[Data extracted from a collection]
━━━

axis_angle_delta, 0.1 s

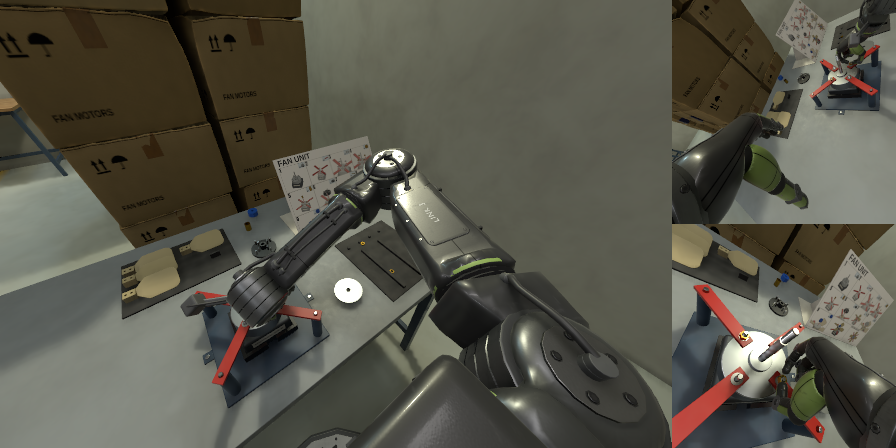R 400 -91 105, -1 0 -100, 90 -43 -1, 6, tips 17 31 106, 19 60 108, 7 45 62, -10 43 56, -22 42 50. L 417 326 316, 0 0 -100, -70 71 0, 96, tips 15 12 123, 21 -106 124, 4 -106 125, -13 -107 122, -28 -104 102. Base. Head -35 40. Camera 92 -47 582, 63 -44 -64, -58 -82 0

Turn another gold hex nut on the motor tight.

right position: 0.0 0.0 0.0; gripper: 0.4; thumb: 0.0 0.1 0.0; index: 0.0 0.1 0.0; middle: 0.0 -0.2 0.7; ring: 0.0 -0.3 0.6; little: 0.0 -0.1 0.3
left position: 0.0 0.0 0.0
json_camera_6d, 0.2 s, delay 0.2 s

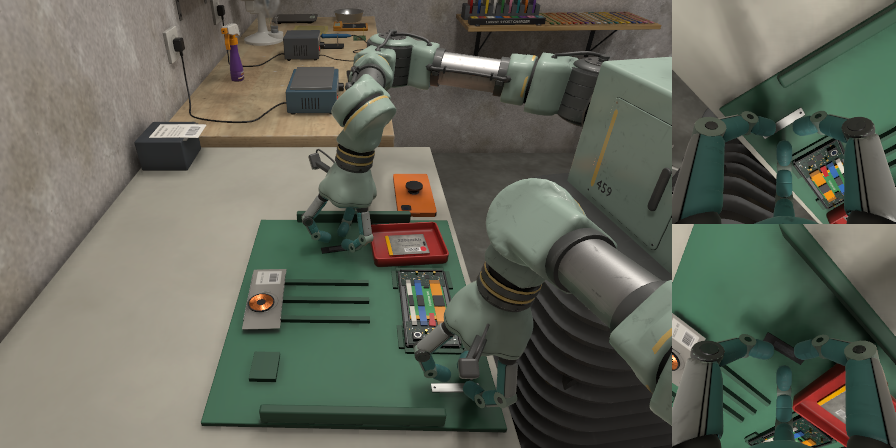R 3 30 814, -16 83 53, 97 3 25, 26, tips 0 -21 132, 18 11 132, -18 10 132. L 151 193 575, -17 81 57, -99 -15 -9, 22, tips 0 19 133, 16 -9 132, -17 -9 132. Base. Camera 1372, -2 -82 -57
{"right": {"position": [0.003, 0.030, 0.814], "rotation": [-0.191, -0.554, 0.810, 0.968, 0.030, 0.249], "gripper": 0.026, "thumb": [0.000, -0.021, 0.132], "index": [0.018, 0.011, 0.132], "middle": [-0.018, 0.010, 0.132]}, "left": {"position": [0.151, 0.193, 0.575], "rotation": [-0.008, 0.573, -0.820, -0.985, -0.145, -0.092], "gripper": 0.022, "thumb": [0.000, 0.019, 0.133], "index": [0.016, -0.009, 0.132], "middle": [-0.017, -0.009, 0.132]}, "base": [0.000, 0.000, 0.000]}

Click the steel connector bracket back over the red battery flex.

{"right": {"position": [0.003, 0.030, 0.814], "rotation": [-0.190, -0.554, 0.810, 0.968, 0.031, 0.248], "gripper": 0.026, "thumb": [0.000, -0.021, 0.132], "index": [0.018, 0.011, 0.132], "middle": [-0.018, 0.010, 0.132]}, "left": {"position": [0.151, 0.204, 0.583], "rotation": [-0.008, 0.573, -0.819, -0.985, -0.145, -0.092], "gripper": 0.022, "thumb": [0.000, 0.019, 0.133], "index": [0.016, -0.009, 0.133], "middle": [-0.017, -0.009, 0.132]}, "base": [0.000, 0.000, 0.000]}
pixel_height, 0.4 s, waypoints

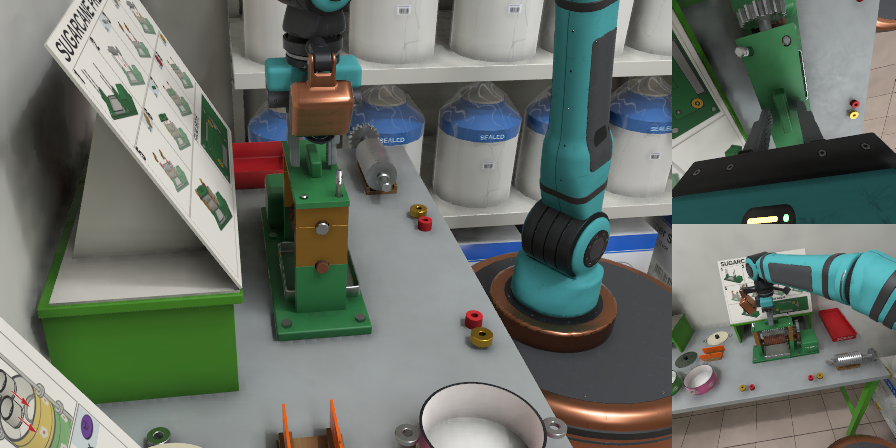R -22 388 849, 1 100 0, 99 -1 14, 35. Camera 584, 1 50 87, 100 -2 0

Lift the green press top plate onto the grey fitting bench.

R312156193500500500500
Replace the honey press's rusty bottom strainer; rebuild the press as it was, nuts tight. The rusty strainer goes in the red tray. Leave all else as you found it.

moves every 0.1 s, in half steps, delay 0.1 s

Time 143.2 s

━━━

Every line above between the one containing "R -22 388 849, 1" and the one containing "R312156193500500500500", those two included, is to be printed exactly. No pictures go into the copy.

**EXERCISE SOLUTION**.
R -22 388 849, 1 100 0, 99 -1 14, 35. Camera 584, 1 50 87, 100 -2 0

Lift the green press top plate onto the grey fitting bench.

R312156193500500500500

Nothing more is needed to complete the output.